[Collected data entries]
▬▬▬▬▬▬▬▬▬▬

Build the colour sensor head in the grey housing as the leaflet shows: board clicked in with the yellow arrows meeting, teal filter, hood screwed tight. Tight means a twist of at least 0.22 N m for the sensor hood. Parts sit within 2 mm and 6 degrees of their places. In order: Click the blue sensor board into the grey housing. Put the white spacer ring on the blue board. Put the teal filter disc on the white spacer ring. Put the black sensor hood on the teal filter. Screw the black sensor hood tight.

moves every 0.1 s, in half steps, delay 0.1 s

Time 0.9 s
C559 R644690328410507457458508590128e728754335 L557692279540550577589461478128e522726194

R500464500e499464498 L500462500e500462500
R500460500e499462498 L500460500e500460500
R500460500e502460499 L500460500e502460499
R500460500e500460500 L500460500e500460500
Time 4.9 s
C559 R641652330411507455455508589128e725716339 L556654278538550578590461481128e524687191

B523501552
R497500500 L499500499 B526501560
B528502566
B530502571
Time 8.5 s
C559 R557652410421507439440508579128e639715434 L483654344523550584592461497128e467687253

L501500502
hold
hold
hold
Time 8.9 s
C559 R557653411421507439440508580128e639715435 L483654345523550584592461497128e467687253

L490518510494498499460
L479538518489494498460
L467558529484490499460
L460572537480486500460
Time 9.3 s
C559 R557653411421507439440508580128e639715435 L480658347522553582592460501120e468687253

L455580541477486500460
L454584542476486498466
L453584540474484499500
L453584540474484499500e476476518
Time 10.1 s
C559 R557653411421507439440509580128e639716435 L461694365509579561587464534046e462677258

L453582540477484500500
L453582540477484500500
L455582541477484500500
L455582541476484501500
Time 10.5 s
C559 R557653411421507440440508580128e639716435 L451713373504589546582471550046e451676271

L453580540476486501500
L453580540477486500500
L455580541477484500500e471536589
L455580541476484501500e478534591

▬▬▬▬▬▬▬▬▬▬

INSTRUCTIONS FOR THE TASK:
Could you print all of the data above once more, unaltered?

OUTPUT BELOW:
Build the colour sensor head in the grey housing as the leaflet shows: board clicked in with the yellow arrows meeting, teal filter, hood screwed tight. Tight means a twist of at least 0.22 N m for the sensor hood. Parts sit within 2 mm and 6 degrees of their places. In order: Click the blue sensor board into the grey housing. Put the white spacer ring on the blue board. Put the teal filter disc on the white spacer ring. Put the black sensor hood on the teal filter. Screw the black sensor hood tight.

moves every 0.1 s, in half steps, delay 0.1 s

Time 0.9 s
C559 R644690328410507457458508590128e728754335 L557692279540550577589461478128e522726194

R500464500e499464498 L500462500e500462500
R500460500e499462498 L500460500e500460500
R500460500e502460499 L500460500e502460499
R500460500e500460500 L500460500e500460500
Time 4.9 s
C559 R641652330411507455455508589128e725716339 L556654278538550578590461481128e524687191

B523501552
R497500500 L499500499 B526501560
B528502566
B530502571
Time 8.5 s
C559 R557652410421507439440508579128e639715434 L483654344523550584592461497128e467687253

L501500502
hold
hold
hold
Time 8.9 s
C559 R557653411421507439440508580128e639715435 L483654345523550584592461497128e467687253

L490518510494498499460
L479538518489494498460
L467558529484490499460
L460572537480486500460
Time 9.3 s
C559 R557653411421507439440508580128e639715435 L480658347522553582592460501120e468687253

L455580541477486500460
L454584542476486498466
L453584540474484499500
L453584540474484499500e476476518
Time 10.1 s
C559 R557653411421507439440509580128e639716435 L461694365509579561587464534046e462677258

L453582540477484500500
L453582540477484500500
L455582541477484500500
L455582541476484501500
Time 10.5 s
C559 R557653411421507440440508580128e639716435 L451713373504589546582471550046e451676271

L453580540476486501500
L453580540477486500500
L455580541477484500500e471536589
L455580541476484501500e478534591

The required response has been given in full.